“Not if I can help it.”
“Have you still not got an offer of a place?” said Martha.
“No I haven’t. The last college said they would call me back if they turned up anything.”
“I thought that Track website run by UCAS was going to help get you a place?”
“They said they’d run out of courses like mine.”
“You should have got on it earlier, instead of messing around,” said Celine.
“Oh shut up, you!”
“What does she mean?” said Martha.
“Brooke’s got a boyfriend, Brooke’s got a boyfriend.”
“You will have a boyfriend if you get in that pervert’s class, you little freak!”
“Brooke! Don’t you talk to your sister like that!”
****
“There’s that Sammy Carter, coming home early from work again.” She said at last.
“What’s that got to do with you, you nosy old bag?”
“He’s always coming home early these days. I wonder if he’s not well. He doesn’t look too well. And there’s Martha, taking Brooke off to school.”
Walter looked again. “That’s not Brooke, that’s her younger sister, Celine.”
“Oh, of course. If she’s going to a new school, you’d think Dennis, the father, would be going to check it out.”
“And take a day off work? That’s a mother’s job. He’s more old-fashioned about that kind of thing than we are old.” Walter chuckled to himself. Gladys didn’t seem to hear him.
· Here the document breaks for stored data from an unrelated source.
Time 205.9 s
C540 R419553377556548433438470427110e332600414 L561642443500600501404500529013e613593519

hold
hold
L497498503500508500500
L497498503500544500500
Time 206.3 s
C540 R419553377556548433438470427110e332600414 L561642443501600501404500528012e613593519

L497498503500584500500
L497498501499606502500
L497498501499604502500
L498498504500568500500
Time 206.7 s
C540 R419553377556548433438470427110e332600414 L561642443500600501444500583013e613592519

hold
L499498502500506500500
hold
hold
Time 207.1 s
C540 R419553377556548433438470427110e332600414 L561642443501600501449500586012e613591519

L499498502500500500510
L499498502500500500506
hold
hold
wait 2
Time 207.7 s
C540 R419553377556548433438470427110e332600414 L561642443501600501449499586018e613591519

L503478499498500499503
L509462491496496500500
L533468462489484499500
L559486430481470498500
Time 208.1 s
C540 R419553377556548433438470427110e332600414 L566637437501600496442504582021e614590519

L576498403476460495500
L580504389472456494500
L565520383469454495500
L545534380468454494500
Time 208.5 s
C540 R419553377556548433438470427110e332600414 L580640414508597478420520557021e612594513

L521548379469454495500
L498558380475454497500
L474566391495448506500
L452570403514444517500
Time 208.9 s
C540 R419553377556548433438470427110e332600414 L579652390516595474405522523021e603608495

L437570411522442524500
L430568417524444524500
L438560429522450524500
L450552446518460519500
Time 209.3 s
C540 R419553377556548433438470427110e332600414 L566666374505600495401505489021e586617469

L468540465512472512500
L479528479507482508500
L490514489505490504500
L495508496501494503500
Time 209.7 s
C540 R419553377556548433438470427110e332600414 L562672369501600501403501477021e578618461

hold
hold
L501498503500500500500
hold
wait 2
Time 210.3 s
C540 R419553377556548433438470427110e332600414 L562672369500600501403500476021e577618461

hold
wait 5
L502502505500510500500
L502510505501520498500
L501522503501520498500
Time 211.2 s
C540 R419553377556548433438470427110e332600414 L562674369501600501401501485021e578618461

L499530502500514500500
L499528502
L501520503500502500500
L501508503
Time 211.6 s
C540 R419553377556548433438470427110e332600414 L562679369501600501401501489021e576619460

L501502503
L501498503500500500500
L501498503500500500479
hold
“There’s that Sammy Carter, coming home early from work again,” she said.
“Here’s that written description you wanted,” said Robert Farrah, handing over a slip of paper.
“Whatever you think best,” said Robert. “Now I’ve got to and meet some of next year’s new pupils.”
He left Buster at the entrance to Hope Academy and went down to the corridor to the junior assembly hall where children about to join the school and their parents were gathering.
“Hello and welcome to you all from Hope Academy. I can see a lot of faces I’m going to get to know in the coming year,” he said, looking round, “and one or two that are familiar to me already.” He spotted Martha Ames with her daughter and smiled.
Celine screamed and ran out of the room before Martha could stop her.
“Mr Fairhurst?” Buster said, “Can I come in and have a word with you?”
“Let us in and I’ll explain.”
“So – to me, this looks like the camera that went missing from number 23, Magnolia Close earlier this summer. Would you care to explain how you came to have it, Mr Fairhurst? You are aware that it is a criminal offence to receive stolen goods?”
“I – I bought it off him – Douglas Gormley. But it was in good faith. He told me he’d bought it from a business that was closing down.”
“That’s we he told me,” said Buster. “It didn’t strike you as odd that it didn’t come in a box? Mr Gormley,” he turned to Douglas, “where did you get this camera? Didn’t you steal it from Robert Farrah, as he was moving in? You were there that afternoon. I saw you myself.”
“No, honestly…” Douglas shook his head. “I found it.”
Celine, in floods of tears, was hardly able to speak, when Brooke came into the room. Suddenly, Celine pointed at her sister and through sobs yelled, “It’s all your fault, you big sod!”
“Celine!”
“Don’t you talk to me like that, you little creep,” said Brooke.
Celine turned to her mother. “She told me. She told me that new bloke at number 23 is a pervert and he’s going to be teaching at Hope.”
“Is this true?” said Martha.
“And the only reason,” Celine butted in again, “that she’s going to have to go back and do re-sits is because she didn’t get in touch with the University after she got her crap exam results. She didn’t get in on to Clearing because was fooling around with a boy!”
“Shut it, you little dirt-bag!”
“Boy?” What boy?” said Martha.
“Max. Maxie Fairhurst.”
“But it’s true, Mr Keaton, I swear. It was in a litter-bin. I even saw the bloke who threw it away.”
At that moment, Maxwell Fairhurst came into the room.
“What’s up, Dad?”
“That damn camera you wanted me to buy – it was stolen!”
“It wasn’t!” Douglas insisted. “I actually saw this bloke throw the camera into a bin. I thought, ‘waste not, want not’ so I took it.”
“What bloke?” said Buster. “Don’t give me that.”
“He could be telling the truth,” said Max. “Wait there a moment.”
“I’m going to jail over a damn camera,” said Benson to no-one in particular.
Max returned with his laptop computer. “Here,” he said to Buster and Douglas. “Look at these pictures. Mr Gormley, is that the bloke you saw throw the camera away?”
Douglas craned forward to look at the laptop’s screen. “Yeah, that’s him. He lives round here, doesn’t he?”
“That’s Sammy Carter!” said Buster. “But what the bloody hell is he doing in those pictures?”